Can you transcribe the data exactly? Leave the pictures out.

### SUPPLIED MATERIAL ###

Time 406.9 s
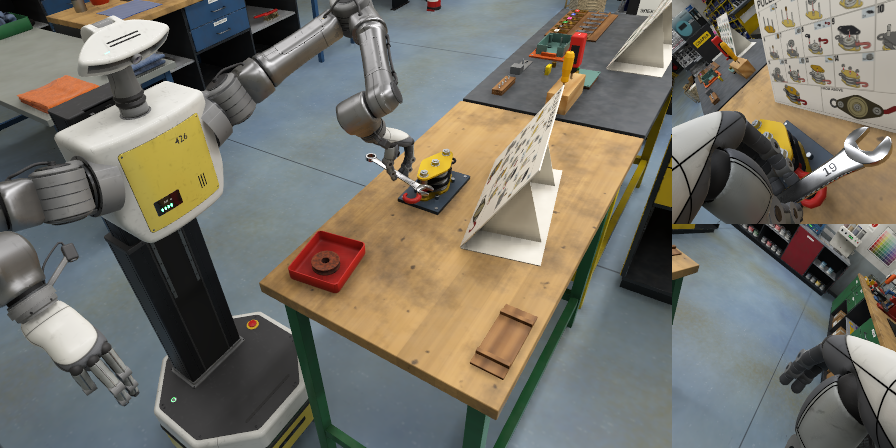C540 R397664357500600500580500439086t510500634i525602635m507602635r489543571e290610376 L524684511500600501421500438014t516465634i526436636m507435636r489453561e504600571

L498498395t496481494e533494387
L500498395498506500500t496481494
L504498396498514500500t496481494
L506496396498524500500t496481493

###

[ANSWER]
Time 406.9 s
C540 R397664357500600500580500439086t510500634i525602635m507602635r489543571e290610376 L524684511500600501421500438014t516465634i526436636m507435636r489453561e504600571

L498498395t496481494e533494387
L500498395498506500500t496481494
L504498396498514500500t496481494
L506496396498524500500t496481493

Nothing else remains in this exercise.